We'd left Valencia for Buñol already at just past seven in the morning, and that train was a sardine can. I can only imagine the travel situation later.
FYI: Accommodation is notoriously difficult to find in Buñol, at least during that week it is. If you want to stay in Buñol proper during the festival next year, you should probably literally book now.

Flydime, 2010
According to the interwebs, about 150,000 tomatoes (or 100 tons) are sacrificed every year to make this event possible. I did not personally count them, but I can attest that it is indeed a lot of tomatoes.
The whole thing is a bit bizarre, with the festival only starting after some ham has been rescued from the top of a greasy pole. People fight each other to somehow get to the top and rescue this ham.
We weren't near the ham, however, so we didn't get to see that particular spectacle.
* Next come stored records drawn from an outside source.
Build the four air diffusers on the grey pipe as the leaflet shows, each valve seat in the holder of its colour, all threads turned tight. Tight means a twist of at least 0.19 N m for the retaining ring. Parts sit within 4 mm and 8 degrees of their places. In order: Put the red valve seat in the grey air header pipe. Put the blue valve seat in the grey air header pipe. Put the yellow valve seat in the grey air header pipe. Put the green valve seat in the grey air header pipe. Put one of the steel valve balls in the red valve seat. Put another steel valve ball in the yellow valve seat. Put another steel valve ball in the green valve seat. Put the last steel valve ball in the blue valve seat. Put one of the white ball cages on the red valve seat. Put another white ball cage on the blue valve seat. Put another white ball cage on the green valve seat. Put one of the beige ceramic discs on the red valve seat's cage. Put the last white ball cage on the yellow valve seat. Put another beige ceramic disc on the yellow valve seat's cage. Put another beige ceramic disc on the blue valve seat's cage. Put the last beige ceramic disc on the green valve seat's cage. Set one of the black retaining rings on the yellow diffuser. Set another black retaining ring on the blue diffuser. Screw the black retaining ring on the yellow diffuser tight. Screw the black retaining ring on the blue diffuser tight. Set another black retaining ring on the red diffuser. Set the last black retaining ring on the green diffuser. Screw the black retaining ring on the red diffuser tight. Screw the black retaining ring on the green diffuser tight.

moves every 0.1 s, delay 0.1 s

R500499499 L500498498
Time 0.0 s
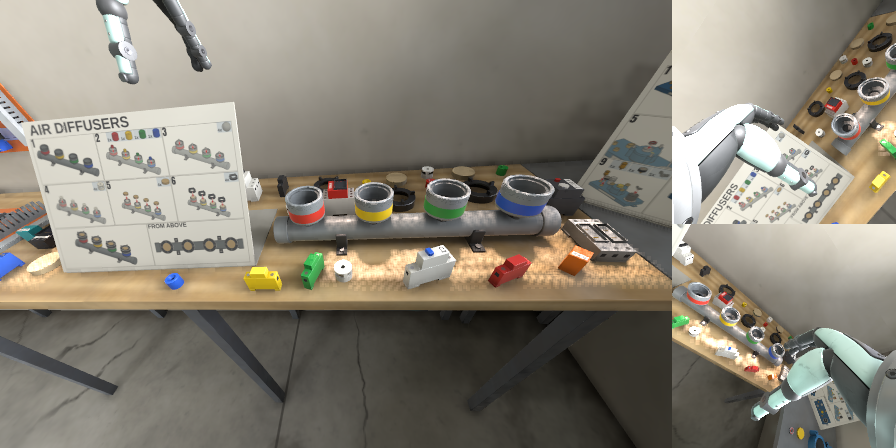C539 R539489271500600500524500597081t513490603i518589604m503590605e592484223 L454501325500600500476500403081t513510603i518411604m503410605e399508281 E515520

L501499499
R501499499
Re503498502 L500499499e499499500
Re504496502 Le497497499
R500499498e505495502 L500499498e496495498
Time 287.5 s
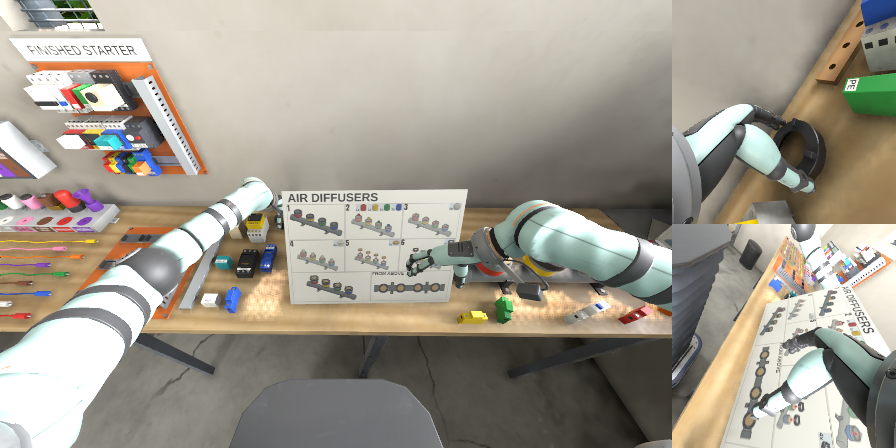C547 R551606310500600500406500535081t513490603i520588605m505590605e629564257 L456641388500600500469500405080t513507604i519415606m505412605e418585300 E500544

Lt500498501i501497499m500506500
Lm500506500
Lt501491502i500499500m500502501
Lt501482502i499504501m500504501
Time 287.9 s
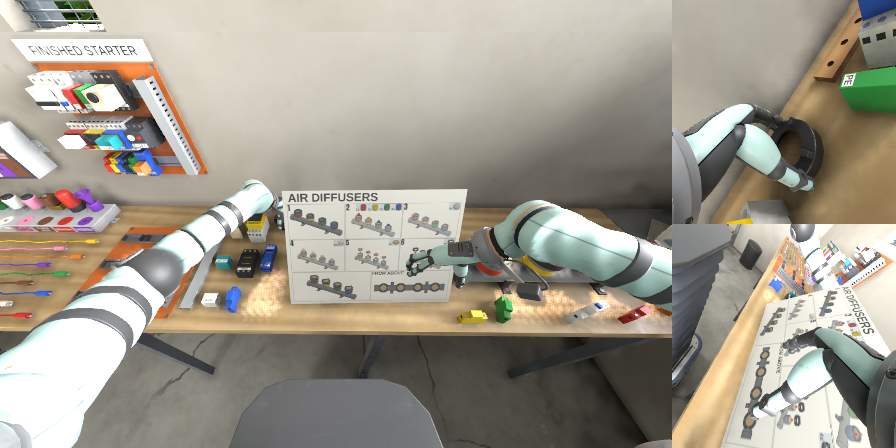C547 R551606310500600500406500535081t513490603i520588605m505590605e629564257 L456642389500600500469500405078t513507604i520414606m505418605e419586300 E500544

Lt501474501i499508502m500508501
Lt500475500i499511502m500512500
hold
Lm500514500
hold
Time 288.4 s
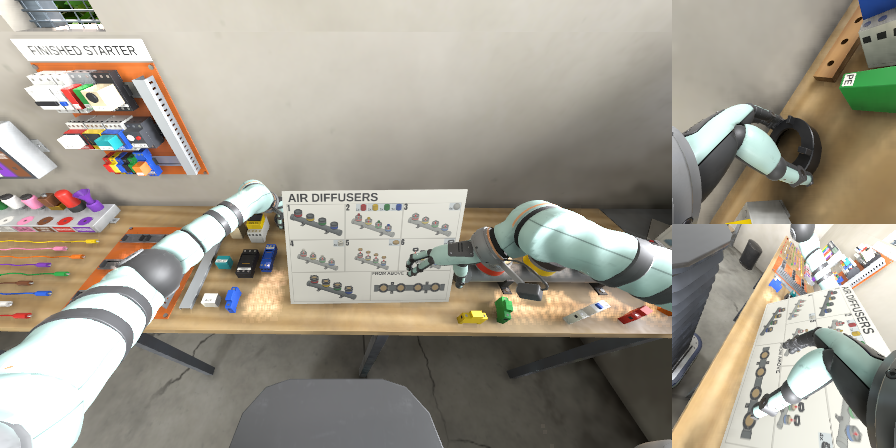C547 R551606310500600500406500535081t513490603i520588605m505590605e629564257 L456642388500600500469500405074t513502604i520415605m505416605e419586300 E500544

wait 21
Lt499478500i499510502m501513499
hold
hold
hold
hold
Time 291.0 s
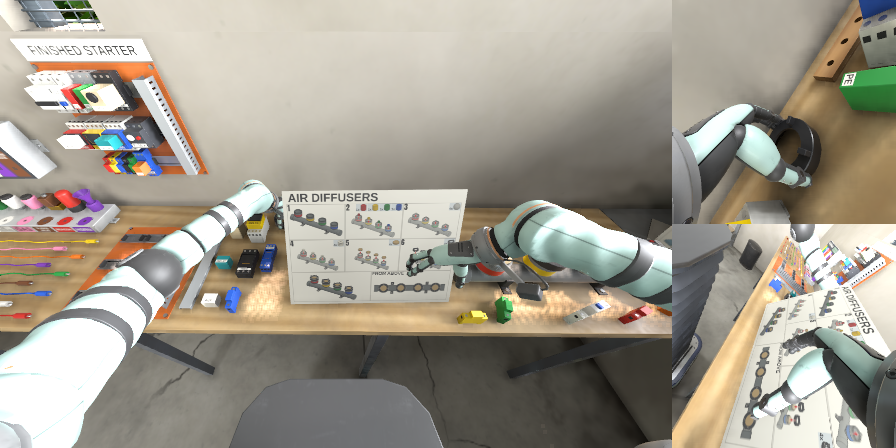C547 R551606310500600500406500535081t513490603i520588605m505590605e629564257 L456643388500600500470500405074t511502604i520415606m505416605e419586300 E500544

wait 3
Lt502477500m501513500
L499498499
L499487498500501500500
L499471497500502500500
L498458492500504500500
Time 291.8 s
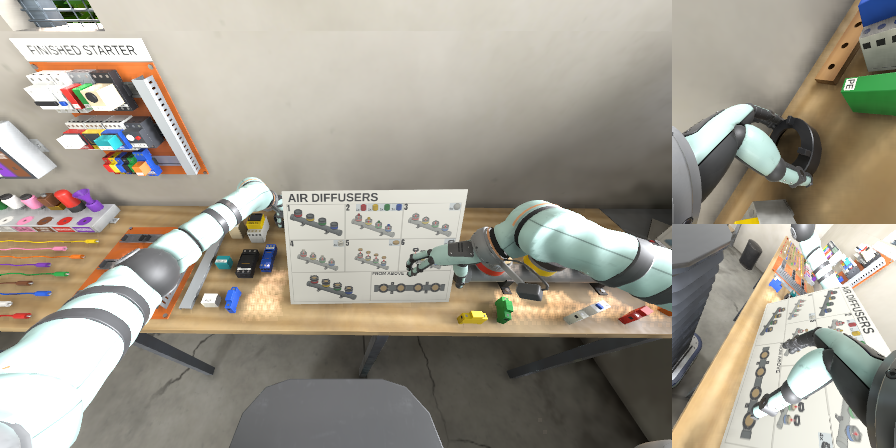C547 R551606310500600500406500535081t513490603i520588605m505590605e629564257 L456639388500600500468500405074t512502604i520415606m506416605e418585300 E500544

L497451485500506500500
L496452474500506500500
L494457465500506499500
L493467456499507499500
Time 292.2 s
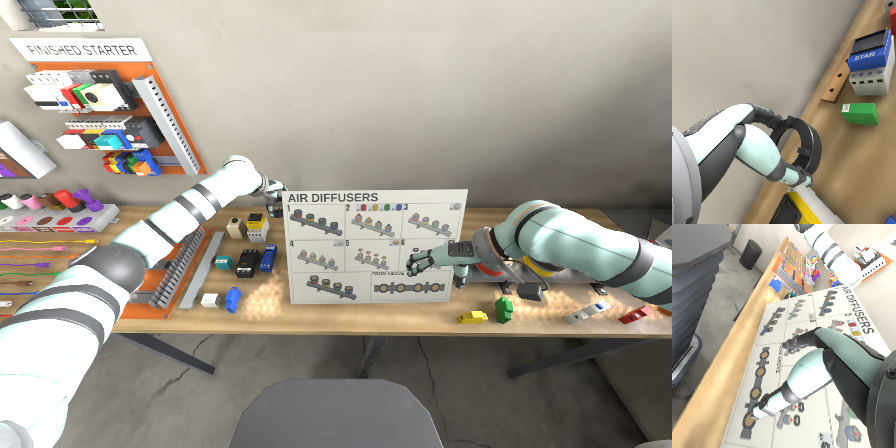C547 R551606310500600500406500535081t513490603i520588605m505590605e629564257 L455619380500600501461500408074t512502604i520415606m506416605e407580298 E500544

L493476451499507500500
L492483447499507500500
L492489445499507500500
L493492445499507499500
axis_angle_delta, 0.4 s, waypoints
We were further on, down a long narrow street, awaiting the tomato-bearing trucks with tens of thousands of other revellers.
Right around 11 am, the summer heat starts to become very hard to ignore (on the day we arrived in Valencia, it was a whopping 40 degrees celsius!), so while we were waiting, we were all very happy when locals would emerge on balconies above us and hurl buckets of cold water down at us.
But then finally the first truck appeared around a twist in the road, and suddenly you could see the pandemonium approaching, tomatoes getting whipped back and forth rapidly, and you knew this is it.
The abruptness with which this previously calm scene erupted into chaos reminded me a bit of watching a particularly violent storm roll in.
Fight! Fight! Fight!

Flydime, 2010

Flydime, 2010

Flydime, 2010
I chose to pick on this Australian guy who was wearing a Brazil shirt. I lobbed a successive six or seven crushed tomatoes at his head before he detected me. After that it was all-out war.

Flydime, 2010
What else can I say about this festival? For some reason, it attracts more Australians than anything else; there may have even been more Australians than Spanish, but then, probably not.
By the way, I recommend very strongly that you wash whatever clothes you do not throw away... immediately. Twice, and give it a lot of space to dry. Moldy tomato clothes are not something I want to smell again.
Oh, and my friend and I both got really sick pretty much immediately afterwards. Unsurprisingly there are a lot of germs flying around with those tomatoes. I recommend giving yourself some days off after the festival, and taking lots of vitamin C.

Johnny Bliss, 2010

Johnny Bliss, 2010
On a closing note, some people have ethical concerns about the wastefulness of Tomatina in a world where there are starving children. As a person with a conscience, I would like to take a moment to address that.
Fact: in the First World, we selfishly waste the resources of the rest of the world without so much as a second thought. How much food is getting wasted in Europe today alone?
Put into perspective, it's already unsustainable that we live so comfortably and abundantly in the First World. There is a LOT that is wrong and irrational. Tomatina is a flamboyant and easy target, sure, but there are much more worthwhile targets, if we're going to be honest here.
For example, your nose. With this tomato.